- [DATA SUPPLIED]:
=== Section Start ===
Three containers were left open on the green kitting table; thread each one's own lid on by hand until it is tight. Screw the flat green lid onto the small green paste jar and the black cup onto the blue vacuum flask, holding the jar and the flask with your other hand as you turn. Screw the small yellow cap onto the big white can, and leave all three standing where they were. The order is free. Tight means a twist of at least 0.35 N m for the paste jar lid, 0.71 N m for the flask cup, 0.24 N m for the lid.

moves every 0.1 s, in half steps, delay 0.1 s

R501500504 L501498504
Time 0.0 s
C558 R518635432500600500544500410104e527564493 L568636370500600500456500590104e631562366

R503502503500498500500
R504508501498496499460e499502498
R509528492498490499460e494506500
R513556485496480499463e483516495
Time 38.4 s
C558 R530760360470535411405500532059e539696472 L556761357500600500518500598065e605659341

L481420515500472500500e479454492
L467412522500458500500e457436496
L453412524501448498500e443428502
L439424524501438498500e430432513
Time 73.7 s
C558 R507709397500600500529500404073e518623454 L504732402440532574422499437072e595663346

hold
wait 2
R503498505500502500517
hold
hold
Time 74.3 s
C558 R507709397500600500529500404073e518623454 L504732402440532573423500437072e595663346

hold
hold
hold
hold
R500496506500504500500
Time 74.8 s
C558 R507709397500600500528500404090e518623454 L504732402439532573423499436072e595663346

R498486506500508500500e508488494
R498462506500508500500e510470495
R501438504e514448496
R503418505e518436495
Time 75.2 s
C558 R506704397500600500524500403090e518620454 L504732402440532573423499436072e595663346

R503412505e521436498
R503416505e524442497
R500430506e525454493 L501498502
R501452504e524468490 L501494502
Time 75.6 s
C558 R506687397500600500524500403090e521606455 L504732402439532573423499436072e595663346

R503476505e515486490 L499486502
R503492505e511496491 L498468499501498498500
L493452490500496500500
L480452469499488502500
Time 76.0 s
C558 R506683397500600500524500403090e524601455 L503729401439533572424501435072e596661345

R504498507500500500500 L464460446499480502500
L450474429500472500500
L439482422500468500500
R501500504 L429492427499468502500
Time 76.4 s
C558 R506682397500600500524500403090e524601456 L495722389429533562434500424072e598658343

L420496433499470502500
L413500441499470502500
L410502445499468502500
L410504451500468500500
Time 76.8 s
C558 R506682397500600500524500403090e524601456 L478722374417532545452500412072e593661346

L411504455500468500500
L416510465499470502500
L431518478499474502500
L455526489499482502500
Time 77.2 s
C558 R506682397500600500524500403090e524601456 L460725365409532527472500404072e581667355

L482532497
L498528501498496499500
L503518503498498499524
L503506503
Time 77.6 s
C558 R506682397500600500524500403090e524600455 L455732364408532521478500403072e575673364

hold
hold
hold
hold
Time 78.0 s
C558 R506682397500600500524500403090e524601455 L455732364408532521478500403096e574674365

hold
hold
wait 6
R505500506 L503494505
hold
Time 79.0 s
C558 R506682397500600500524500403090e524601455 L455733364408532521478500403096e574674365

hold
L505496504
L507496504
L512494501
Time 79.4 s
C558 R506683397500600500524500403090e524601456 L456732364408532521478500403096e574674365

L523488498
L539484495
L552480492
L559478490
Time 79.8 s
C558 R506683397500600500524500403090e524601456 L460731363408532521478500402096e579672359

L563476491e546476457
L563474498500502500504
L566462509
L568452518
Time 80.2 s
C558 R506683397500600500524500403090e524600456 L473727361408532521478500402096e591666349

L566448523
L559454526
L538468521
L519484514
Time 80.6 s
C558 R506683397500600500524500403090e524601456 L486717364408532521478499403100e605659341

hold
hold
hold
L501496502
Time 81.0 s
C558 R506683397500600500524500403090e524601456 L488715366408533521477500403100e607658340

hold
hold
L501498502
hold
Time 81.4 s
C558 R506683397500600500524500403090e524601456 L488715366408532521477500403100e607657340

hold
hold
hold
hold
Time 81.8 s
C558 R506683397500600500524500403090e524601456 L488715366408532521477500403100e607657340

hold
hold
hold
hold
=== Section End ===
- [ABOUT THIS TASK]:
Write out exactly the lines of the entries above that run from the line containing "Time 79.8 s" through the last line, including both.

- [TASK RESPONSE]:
Time 79.8 s
C558 R506683397500600500524500403090e524601456 L460731363408532521478500402096e579672359

L563476491e546476457
L563474498500502500504
L566462509
L568452518
Time 80.2 s
C558 R506683397500600500524500403090e524600456 L473727361408532521478500402096e591666349

L566448523
L559454526
L538468521
L519484514
Time 80.6 s
C558 R506683397500600500524500403090e524601456 L486717364408532521478499403100e605659341

hold
hold
hold
L501496502
Time 81.0 s
C558 R506683397500600500524500403090e524601456 L488715366408533521477500403100e607658340

hold
hold
L501498502
hold
Time 81.4 s
C558 R506683397500600500524500403090e524601456 L488715366408532521477500403100e607657340

hold
hold
hold
hold
Time 81.8 s
C558 R506683397500600500524500403090e524601456 L488715366408532521477500403100e607657340

hold
hold
hold
hold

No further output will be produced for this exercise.